Prostate cancer is one of the most common types of cancer in men worldwide and the second leading cause of cancer death in men.

One common method to diagnose prostate cancer is measuring total PSA. Serum PSA is regarded as the standard diagnostic marker for prostate cancer. However, it is not cancer specific and often times results in a high negative biopsy rate and great efforts have been taken to further improve the detection rate of prostate cancer. PSA also has low sensitivity and specificity for detection of prostate cancer.

High levels of serum TPS® in the prostate is a strong indication of cancer cell growth in patients with metastasized prostate cancer under androgen treatment, even in prostate tumors that have lost the ability to produce PSA. TPS® levels coincide with immediate disease progression, and, therefore, may spare these patients the burden of treatment toxicity when treatment is ineffective. TPS® and PSA express two different aspects of prostate cancer.Their combined use clearly demonstrates the value of TPS® as an early indicator of treatment response and may also identify patients with clinical progression even when PSA remains normal.

About Prostate Cancer
This malignant disease is by far the most predominant cancer in men in the United States and Europe. Epidemiologic data indicates that prostate cancer is especially prevalent in men over 50 years of age. The prognosis for prostate cancer is good, given early detection and accurate monitoring of the disease.

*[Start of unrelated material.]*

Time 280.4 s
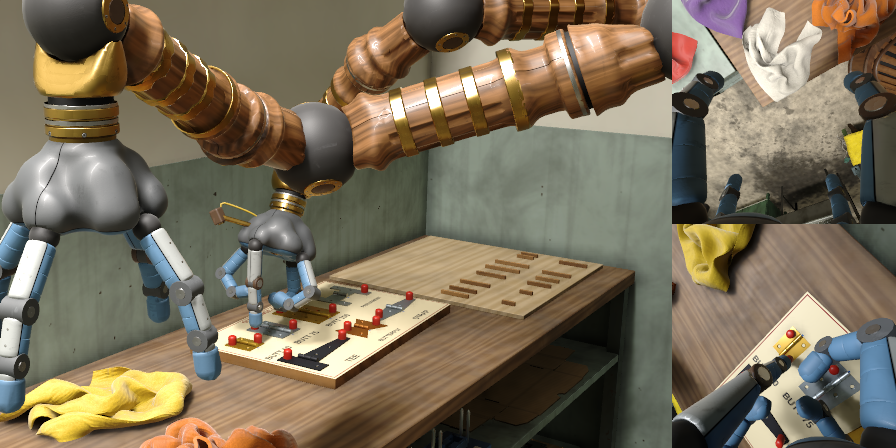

Great efforts have been made to further imporve the detection rate of prostate cancer. Currently, digital rectal examination (DRE), histology, and measurement of total PSA are the most widely used tools to diagnose prostate cancer. The widespread use of PSA testing has led to a stage shift at the time of diagnosis toward lower tumor stage and grade.

PSA is a marker used for monitoring patients after prostate surgery. However, therapy for androgen-independent metastasized tumors may induce changes in PSA level that are independent of the anti-tumor effect of chemotherapy. PSA is androgen dependent, thus PSA-associated monitoring does not always reveal disease status.